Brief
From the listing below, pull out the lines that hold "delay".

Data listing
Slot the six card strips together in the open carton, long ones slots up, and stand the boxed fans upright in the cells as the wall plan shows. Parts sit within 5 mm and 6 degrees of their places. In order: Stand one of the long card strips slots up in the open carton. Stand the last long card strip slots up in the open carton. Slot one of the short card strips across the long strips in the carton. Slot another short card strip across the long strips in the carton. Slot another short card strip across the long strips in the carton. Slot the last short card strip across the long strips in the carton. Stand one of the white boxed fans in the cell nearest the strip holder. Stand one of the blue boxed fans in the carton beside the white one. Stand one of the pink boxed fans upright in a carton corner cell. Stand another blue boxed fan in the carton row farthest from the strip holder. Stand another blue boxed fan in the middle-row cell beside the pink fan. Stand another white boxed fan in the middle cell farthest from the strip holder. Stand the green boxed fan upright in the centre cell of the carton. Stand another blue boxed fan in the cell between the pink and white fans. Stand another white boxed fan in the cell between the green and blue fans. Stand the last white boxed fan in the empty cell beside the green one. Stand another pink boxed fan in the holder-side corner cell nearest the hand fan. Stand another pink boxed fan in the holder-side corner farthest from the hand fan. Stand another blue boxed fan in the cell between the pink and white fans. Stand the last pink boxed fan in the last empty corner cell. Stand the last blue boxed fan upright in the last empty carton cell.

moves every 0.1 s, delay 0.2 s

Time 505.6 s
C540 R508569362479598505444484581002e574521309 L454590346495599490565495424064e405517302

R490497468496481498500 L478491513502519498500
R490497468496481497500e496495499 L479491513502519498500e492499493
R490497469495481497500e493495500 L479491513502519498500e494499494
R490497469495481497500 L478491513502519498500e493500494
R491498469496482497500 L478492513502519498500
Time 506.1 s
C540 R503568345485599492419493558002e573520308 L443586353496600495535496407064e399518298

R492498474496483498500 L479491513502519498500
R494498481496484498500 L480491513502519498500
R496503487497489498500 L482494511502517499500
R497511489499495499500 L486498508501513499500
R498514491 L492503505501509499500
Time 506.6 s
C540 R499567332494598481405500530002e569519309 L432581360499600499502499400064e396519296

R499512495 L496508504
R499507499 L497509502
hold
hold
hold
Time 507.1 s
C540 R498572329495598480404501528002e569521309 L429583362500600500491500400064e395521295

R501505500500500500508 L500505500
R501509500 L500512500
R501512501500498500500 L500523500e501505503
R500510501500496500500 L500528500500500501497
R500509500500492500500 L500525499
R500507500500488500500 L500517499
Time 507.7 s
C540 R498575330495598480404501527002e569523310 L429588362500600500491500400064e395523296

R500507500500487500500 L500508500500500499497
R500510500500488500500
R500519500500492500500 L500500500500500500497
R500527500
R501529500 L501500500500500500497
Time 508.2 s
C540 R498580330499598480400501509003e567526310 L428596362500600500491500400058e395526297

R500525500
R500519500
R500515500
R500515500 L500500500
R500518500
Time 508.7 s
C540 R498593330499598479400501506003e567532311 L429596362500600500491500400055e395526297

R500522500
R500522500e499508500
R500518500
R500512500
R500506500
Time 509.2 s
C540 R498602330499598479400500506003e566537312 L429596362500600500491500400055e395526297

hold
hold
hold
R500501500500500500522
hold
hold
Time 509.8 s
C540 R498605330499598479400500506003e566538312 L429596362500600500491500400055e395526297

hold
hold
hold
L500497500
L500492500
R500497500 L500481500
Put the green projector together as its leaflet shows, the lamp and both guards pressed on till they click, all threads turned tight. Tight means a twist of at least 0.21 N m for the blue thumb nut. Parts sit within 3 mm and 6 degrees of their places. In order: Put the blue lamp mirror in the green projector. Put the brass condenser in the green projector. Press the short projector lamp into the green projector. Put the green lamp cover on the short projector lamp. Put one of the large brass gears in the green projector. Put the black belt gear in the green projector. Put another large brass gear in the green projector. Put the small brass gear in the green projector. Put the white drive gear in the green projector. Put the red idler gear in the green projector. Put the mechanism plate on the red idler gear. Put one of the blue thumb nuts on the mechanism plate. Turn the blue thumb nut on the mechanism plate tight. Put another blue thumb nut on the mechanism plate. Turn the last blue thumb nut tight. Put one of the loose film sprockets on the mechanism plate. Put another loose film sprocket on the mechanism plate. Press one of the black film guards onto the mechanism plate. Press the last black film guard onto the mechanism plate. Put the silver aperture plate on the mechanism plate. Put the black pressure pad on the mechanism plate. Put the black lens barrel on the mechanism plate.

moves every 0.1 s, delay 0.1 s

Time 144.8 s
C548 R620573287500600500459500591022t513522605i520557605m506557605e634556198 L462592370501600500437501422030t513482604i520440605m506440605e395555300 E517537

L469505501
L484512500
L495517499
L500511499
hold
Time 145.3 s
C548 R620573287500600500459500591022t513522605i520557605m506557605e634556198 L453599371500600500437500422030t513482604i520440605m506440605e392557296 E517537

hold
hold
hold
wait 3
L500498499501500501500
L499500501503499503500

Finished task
moves every 0.1 s, delay 0.2 s
moves every 0.1 s, delay 0.1 s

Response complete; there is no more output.